If I could get some help with how to tick all these boxes at the same time would be much appreciated! The code below so far will just stream 'Brexit' Tweets indefinitely so ignores the count=10

The bottom of the code is a bit of a mess due to me playing with it, apologies:

import numpy as np
import pandas as pd
import tweepy
from tweepy import API
from tweepy import Cursor
from tweepy.streaming import StreamListener
from tweepy import OAuthHandler
from tweepy import Stream
import Twitter_Credentials
import matplotlib.pyplot as plt

# Twitter client - hash out to stream all


class TwitterClient:
    def __init__(self, twitter_user=None):
        self.auth = TwitterAuthenticator().authenticate_twitter_app()
        self.twitter_client = API(self.auth)

        self.twitter_user = twitter_user

    def get_twitter_client_api(self):
        return self.twitter_client

# Twitter authenticator


class TwitterAuthenticator:
    def authenticate_twitter_app(self):
        auth = OAuthHandler(Twitter_Credentials.consumer_key, Twitter_Credentials.consumer_secret)
        auth.set_access_token(Twitter_Credentials.access_token, Twitter_Credentials.access_secret)
        return auth

class TwitterStreamer():
    # Class for streaming and processing live Tweets
    def __init__(self):
        self.twitter_authenticator = TwitterAuthenticator()

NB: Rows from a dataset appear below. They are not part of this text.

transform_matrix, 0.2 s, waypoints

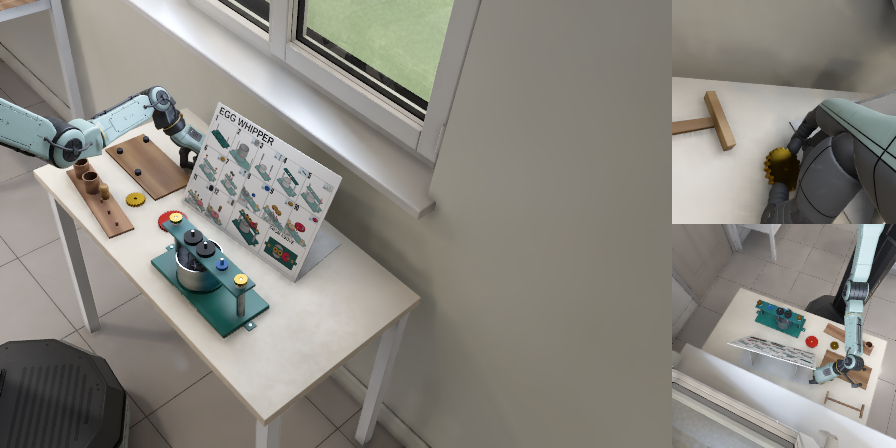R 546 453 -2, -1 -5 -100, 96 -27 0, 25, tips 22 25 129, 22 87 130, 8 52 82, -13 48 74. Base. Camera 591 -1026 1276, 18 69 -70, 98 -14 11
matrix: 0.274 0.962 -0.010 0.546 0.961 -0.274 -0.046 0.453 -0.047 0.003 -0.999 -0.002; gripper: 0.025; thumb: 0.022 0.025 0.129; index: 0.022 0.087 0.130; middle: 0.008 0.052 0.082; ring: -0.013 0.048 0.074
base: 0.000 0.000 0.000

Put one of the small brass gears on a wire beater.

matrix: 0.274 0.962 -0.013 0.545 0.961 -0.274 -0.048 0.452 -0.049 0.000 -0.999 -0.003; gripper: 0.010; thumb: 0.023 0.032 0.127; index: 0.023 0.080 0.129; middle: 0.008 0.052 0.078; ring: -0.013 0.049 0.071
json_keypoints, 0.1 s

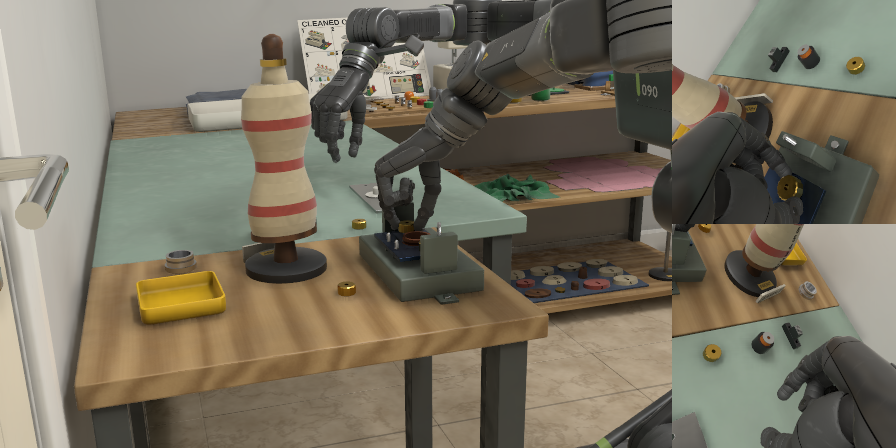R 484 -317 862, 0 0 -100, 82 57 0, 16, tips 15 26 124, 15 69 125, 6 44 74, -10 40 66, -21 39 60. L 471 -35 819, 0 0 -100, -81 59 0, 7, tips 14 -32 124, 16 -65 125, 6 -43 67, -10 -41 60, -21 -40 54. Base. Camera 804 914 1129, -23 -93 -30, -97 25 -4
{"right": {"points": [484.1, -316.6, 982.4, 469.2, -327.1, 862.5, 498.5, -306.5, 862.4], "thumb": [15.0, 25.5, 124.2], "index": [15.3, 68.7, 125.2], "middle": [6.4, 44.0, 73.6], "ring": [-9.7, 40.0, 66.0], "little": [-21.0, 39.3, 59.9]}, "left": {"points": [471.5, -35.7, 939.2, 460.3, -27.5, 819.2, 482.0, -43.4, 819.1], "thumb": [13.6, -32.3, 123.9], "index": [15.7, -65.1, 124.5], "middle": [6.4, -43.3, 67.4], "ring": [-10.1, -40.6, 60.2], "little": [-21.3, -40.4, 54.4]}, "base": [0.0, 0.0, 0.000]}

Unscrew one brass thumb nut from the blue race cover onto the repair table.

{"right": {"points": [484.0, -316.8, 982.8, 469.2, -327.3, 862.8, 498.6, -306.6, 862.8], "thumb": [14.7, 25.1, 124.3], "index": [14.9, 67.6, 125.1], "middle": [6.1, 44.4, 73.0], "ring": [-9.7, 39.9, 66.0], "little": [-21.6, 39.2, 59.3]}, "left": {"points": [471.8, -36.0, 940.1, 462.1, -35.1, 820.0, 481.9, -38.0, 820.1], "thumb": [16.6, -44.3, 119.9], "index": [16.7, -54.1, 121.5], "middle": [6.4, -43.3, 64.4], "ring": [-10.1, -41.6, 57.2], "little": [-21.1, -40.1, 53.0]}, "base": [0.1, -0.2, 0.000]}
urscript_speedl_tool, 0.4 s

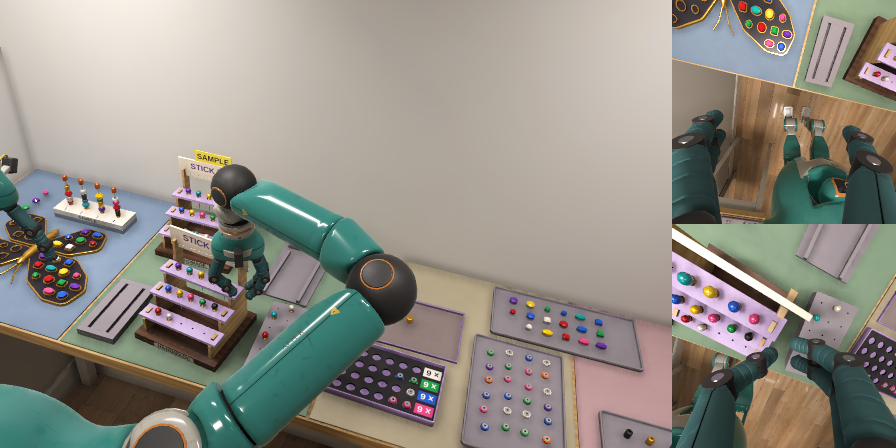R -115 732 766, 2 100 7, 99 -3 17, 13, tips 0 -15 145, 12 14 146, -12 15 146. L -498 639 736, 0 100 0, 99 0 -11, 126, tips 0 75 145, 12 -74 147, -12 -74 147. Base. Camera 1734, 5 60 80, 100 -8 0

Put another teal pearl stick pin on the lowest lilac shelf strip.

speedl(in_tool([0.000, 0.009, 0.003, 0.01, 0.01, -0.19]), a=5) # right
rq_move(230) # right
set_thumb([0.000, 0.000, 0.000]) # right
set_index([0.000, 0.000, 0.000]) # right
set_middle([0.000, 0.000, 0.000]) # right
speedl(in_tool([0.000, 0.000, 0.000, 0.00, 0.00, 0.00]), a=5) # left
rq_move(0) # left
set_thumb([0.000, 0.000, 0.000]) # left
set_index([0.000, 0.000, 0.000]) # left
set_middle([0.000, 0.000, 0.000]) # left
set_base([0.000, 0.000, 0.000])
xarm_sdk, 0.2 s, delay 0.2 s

    def stream_tweets(self, fetched_tweets_filename, hash_tag_list):

        # this handles Twitter authentication and connection to Twitter API
        listener = TwitterListener(fetched_tweets_filename)
        auth = self.twitter_authenticator.authenticate_twitter_app()
        stream = Stream(auth, listener)
        # This line filters Twitter stream to capture data by keywords
        stream.filter(track=hash_tag_list)

# Twitter stream listener

class TwitterListener(StreamListener):
    # This is a listener class that prints incoming Tweets to stdout
    def __init__(self, fetched_tweets_filename):
        self.fetched_tweets_filename = fetched_tweets_filename

    def on_data(self, data):
        try:
            print(data)
            with open(self.fetched_tweets_filename, 'a') as tf:
                tf.write(data)
            return True
        except BaseException as e:
            print("Error on_data: %s" % str(e))
        return True

    def on_error(self, status):
        if status == 420:
            # Return false on data in case rate limit occurs
            return False
        print(status)

class TweetAnalyzer():
    # Functionality for analysing and categorising content from tweets

    def tweets_to_data_frame(self, tweets):
        df = pd.DataFrame(data=[tweet.text for tweet in tweets], columns=['tweets'])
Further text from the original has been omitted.